2. EXPERIMENTS 2.1. Synthesis of NiO Solution Precursor. Ni(NO3)2·6H2O was used as raw materials to prepare the solution precursors of the NiO. The solvent is 2-methoxyethanol. Acetylacetonate and NH3(aq) were added as fuel and pH regulator, respectively. The mixed solution was filtered by a 0.2 μm syringe filter after stirring in air for 20 h. Finally, the precursor solution was aged for an appropriate duration for spin-coating. The detail was described in ref 23. 2.2. Preparation of NiO Memristor. Ti (50 nm)/Pt (20 nm) stack bottom electrode was fabricated using electron beam evaporation upon SiO2/Si substrate. After an oxygen plasma treatment of the Pt/Ti/SiO2/Si substrate, the nickel-containing precursor solution was spin-coated. Then, the NiO wet film was heated at 300 °C in air for 30 min.
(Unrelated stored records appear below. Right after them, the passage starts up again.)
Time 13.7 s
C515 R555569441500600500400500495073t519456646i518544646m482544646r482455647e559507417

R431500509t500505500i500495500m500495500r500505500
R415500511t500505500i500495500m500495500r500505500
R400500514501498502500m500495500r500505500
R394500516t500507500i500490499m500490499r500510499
Before next spin-coating, oxygen plasma treatment was performed to improve the surface hydrophilicity. An appropriate thickness of the NiO film was achieved after repeating the spin-coating process for five times. Then, postannealing was performed in a furnace at 350 °C in air for 30 min to enhance the NiO film compactness. The NiO thin-film thickness is 50 nm, measured using an F20-UV thin-film measurement system. The NiO thin film shows good p-type semiconductor properties.23 The physical and chemical properties of the NiO thin film have been characterized in our previous work.23 For comparison, NiO treated at low temperature was fabricated, simultaneously. The NiO was heated at 250 °C and then postannealed at 250−300 °C. As reported in our previous work,23 the NiO treated at low temperature shows poor ptype semiconductor properties. Finally, Ag was deposited on the top of the NiO film as top electrodes using electron beam evaporation. The schematic structure of the NiO memristor is shown in Figure 1. An Agilent B1500A semiconductor parameter analyzer was employed to measure the electrical properties of the memristors.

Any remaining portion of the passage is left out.